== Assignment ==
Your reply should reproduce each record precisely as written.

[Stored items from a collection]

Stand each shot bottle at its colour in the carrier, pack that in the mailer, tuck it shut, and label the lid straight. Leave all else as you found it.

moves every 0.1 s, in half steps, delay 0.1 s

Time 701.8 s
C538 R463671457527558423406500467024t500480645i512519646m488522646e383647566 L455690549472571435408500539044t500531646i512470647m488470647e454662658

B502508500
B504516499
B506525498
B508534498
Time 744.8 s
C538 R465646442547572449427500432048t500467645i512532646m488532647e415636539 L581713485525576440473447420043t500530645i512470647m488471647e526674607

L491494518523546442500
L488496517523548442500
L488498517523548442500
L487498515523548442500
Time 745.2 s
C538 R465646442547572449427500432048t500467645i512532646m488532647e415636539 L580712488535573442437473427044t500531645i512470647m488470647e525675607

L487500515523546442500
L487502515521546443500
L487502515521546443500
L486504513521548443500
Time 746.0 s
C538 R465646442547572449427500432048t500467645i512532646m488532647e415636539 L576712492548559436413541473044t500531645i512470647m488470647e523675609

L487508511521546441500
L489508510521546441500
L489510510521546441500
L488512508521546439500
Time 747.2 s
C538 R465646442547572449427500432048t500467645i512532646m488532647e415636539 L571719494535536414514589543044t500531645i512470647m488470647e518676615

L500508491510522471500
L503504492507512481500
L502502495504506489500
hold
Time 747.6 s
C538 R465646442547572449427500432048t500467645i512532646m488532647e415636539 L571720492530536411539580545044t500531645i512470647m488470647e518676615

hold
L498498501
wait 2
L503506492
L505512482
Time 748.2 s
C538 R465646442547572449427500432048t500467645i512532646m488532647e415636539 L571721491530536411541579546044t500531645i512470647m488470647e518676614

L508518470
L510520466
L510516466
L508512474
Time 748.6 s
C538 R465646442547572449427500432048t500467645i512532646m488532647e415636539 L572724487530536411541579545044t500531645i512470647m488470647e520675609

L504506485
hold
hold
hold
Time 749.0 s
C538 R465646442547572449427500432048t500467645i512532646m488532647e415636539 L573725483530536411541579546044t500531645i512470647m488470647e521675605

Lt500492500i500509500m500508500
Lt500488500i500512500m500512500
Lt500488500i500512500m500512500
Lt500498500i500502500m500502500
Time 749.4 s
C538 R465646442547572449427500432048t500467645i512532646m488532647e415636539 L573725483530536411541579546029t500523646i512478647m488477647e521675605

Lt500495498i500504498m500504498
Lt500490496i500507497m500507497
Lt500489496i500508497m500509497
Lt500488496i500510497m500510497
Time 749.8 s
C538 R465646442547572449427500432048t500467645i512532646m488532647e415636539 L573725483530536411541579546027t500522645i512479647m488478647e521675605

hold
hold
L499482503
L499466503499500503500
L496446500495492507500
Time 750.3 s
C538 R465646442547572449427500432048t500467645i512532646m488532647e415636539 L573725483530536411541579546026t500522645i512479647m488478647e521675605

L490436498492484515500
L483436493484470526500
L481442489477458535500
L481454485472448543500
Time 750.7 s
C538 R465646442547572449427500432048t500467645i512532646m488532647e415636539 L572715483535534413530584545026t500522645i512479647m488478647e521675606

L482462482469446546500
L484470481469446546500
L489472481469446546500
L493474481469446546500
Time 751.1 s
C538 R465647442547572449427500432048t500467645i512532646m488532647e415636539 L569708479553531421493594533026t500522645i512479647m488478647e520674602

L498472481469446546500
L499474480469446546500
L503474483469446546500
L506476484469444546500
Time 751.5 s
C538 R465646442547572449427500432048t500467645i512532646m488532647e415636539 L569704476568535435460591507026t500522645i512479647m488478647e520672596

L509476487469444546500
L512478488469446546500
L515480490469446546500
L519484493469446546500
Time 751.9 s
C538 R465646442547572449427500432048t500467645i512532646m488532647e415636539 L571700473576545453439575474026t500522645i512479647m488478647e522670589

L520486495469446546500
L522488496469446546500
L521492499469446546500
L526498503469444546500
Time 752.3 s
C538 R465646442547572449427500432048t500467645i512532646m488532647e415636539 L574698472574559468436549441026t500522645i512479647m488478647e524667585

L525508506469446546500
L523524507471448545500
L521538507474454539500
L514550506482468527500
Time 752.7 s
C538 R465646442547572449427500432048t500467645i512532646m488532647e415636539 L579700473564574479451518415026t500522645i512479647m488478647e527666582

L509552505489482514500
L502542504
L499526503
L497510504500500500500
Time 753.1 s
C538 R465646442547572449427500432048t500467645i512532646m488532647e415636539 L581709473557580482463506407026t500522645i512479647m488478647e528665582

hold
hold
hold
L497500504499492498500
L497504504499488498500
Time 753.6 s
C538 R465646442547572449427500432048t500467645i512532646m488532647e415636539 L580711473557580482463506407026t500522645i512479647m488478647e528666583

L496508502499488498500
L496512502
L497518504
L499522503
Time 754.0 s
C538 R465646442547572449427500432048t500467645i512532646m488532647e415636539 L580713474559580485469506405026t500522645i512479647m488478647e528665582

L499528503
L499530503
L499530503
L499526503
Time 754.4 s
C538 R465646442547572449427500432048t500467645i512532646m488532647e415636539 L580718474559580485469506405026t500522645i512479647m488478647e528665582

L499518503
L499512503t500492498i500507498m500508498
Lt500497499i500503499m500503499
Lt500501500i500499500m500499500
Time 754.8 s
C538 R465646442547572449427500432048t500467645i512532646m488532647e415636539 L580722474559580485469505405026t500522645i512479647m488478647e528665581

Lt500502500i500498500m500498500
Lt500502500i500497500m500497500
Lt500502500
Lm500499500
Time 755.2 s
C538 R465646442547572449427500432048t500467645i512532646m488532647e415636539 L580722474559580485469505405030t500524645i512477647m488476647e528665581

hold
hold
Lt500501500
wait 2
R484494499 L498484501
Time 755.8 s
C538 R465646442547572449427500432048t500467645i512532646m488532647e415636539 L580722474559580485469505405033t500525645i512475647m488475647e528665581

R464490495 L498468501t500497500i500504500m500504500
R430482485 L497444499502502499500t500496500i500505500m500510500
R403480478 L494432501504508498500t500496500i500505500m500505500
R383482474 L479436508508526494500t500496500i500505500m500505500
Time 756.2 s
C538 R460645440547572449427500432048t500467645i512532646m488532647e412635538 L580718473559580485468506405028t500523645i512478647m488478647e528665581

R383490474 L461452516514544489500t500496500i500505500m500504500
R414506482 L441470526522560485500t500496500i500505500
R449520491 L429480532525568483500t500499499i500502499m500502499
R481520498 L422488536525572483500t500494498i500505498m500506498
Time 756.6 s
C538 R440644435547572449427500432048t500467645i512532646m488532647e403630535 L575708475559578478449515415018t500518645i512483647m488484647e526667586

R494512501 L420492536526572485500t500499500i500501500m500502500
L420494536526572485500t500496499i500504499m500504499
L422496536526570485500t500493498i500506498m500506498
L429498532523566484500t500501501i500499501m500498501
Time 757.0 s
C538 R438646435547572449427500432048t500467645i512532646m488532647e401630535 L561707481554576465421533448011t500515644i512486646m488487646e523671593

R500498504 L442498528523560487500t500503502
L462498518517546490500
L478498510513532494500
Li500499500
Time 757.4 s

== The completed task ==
Stand each shot bottle at its colour in the carrier, pack that in the mailer, tuck it shut, and label the lid straight. Leave all else as you found it.

moves every 0.1 s, in half steps, delay 0.1 s

Time 701.8 s
C538 R463671457527558423406500467024t500480645i512519646m488522646e383647566 L455690549472571435408500539044t500531646i512470647m488470647e454662658

B502508500
B504516499
B506525498
B508534498
Time 744.8 s
C538 R465646442547572449427500432048t500467645i512532646m488532647e415636539 L581713485525576440473447420043t500530645i512470647m488471647e526674607

L491494518523546442500
L488496517523548442500
L488498517523548442500
L487498515523548442500
Time 745.2 s
C538 R465646442547572449427500432048t500467645i512532646m488532647e415636539 L580712488535573442437473427044t500531645i512470647m488470647e525675607

L487500515523546442500
L487502515521546443500
L487502515521546443500
L486504513521548443500
Time 746.0 s
C538 R465646442547572449427500432048t500467645i512532646m488532647e415636539 L576712492548559436413541473044t500531645i512470647m488470647e523675609

L487508511521546441500
L489508510521546441500
L489510510521546441500
L488512508521546439500
Time 747.2 s
C538 R465646442547572449427500432048t500467645i512532646m488532647e415636539 L571719494535536414514589543044t500531645i512470647m488470647e518676615

L500508491510522471500
L503504492507512481500
L502502495504506489500
hold
Time 747.6 s
C538 R465646442547572449427500432048t500467645i512532646m488532647e415636539 L571720492530536411539580545044t500531645i512470647m488470647e518676615

hold
L498498501
wait 2
L503506492
L505512482
Time 748.2 s
C538 R465646442547572449427500432048t500467645i512532646m488532647e415636539 L571721491530536411541579546044t500531645i512470647m488470647e518676614

L508518470
L510520466
L510516466
L508512474
Time 748.6 s
C538 R465646442547572449427500432048t500467645i512532646m488532647e415636539 L572724487530536411541579545044t500531645i512470647m488470647e520675609

L504506485
hold
hold
hold
Time 749.0 s
C538 R465646442547572449427500432048t500467645i512532646m488532647e415636539 L573725483530536411541579546044t500531645i512470647m488470647e521675605

Lt500492500i500509500m500508500
Lt500488500i500512500m500512500
Lt500488500i500512500m500512500
Lt500498500i500502500m500502500
Time 749.4 s
C538 R465646442547572449427500432048t500467645i512532646m488532647e415636539 L573725483530536411541579546029t500523646i512478647m488477647e521675605

Lt500495498i500504498m500504498
Lt500490496i500507497m500507497
Lt500489496i500508497m500509497
Lt500488496i500510497m500510497
Time 749.8 s
C538 R465646442547572449427500432048t500467645i512532646m488532647e415636539 L573725483530536411541579546027t500522645i512479647m488478647e521675605

hold
hold
L499482503
L499466503499500503500
L496446500495492507500
Time 750.3 s
C538 R465646442547572449427500432048t500467645i512532646m488532647e415636539 L573725483530536411541579546026t500522645i512479647m488478647e521675605

L490436498492484515500
L483436493484470526500
L481442489477458535500
L481454485472448543500
Time 750.7 s
C538 R465646442547572449427500432048t500467645i512532646m488532647e415636539 L572715483535534413530584545026t500522645i512479647m488478647e521675606

L482462482469446546500
L484470481469446546500
L489472481469446546500
L493474481469446546500
Time 751.1 s
C538 R465647442547572449427500432048t500467645i512532646m488532647e415636539 L569708479553531421493594533026t500522645i512479647m488478647e520674602

L498472481469446546500
L499474480469446546500
L503474483469446546500
L506476484469444546500
Time 751.5 s
C538 R465646442547572449427500432048t500467645i512532646m488532647e415636539 L569704476568535435460591507026t500522645i512479647m488478647e520672596

L509476487469444546500
L512478488469446546500
L515480490469446546500
L519484493469446546500
Time 751.9 s
C538 R465646442547572449427500432048t500467645i512532646m488532647e415636539 L571700473576545453439575474026t500522645i512479647m488478647e522670589

L520486495469446546500
L522488496469446546500
L521492499469446546500
L526498503469444546500
Time 752.3 s
C538 R465646442547572449427500432048t500467645i512532646m488532647e415636539 L574698472574559468436549441026t500522645i512479647m488478647e524667585

L525508506469446546500
L523524507471448545500
L521538507474454539500
L514550506482468527500
Time 752.7 s
C538 R465646442547572449427500432048t500467645i512532646m488532647e415636539 L579700473564574479451518415026t500522645i512479647m488478647e527666582

L509552505489482514500
L502542504
L499526503
L497510504500500500500
Time 753.1 s
C538 R465646442547572449427500432048t500467645i512532646m488532647e415636539 L581709473557580482463506407026t500522645i512479647m488478647e528665582

hold
hold
hold
L497500504499492498500
L497504504499488498500
Time 753.6 s
C538 R465646442547572449427500432048t500467645i512532646m488532647e415636539 L580711473557580482463506407026t500522645i512479647m488478647e528666583

L496508502499488498500
L496512502
L497518504
L499522503
Time 754.0 s
C538 R465646442547572449427500432048t500467645i512532646m488532647e415636539 L580713474559580485469506405026t500522645i512479647m488478647e528665582

L499528503
L499530503
L499530503
L499526503
Time 754.4 s
C538 R465646442547572449427500432048t500467645i512532646m488532647e415636539 L580718474559580485469506405026t500522645i512479647m488478647e528665582

L499518503
L499512503t500492498i500507498m500508498
Lt500497499i500503499m500503499
Lt500501500i500499500m500499500
Time 754.8 s
C538 R465646442547572449427500432048t500467645i512532646m488532647e415636539 L580722474559580485469505405026t500522645i512479647m488478647e528665581

Lt500502500i500498500m500498500
Lt500502500i500497500m500497500
Lt500502500
Lm500499500
Time 755.2 s
C538 R465646442547572449427500432048t500467645i512532646m488532647e415636539 L580722474559580485469505405030t500524645i512477647m488476647e528665581

hold
hold
Lt500501500
wait 2
R484494499 L498484501
Time 755.8 s
C538 R465646442547572449427500432048t500467645i512532646m488532647e415636539 L580722474559580485469505405033t500525645i512475647m488475647e528665581

R464490495 L498468501t500497500i500504500m500504500
R430482485 L497444499502502499500t500496500i500505500m500510500
R403480478 L494432501504508498500t500496500i500505500m500505500
R383482474 L479436508508526494500t500496500i500505500m500505500
Time 756.2 s
C538 R460645440547572449427500432048t500467645i512532646m488532647e412635538 L580718473559580485468506405028t500523645i512478647m488478647e528665581

R383490474 L461452516514544489500t500496500i500505500m500504500
R414506482 L441470526522560485500t500496500i500505500
R449520491 L429480532525568483500t500499499i500502499m500502499
R481520498 L422488536525572483500t500494498i500505498m500506498
Time 756.6 s
C538 R440644435547572449427500432048t500467645i512532646m488532647e403630535 L575708475559578478449515415018t500518645i512483647m488484647e526667586

R494512501 L420492536526572485500t500499500i500501500m500502500
L420494536526572485500t500496499i500504499m500504499
L422496536526570485500t500493498i500506498m500506498
L429498532523566484500t500501501i500499501m500498501
Time 757.0 s
C538 R438646435547572449427500432048t500467645i512532646m488532647e401630535 L561707481554576465421533448011t500515644i512486646m488487646e523671593

R500498504 L442498528523560487500t500503502
L462498518517546490500
L478498510513532494500
Li500499500
Time 757.4 s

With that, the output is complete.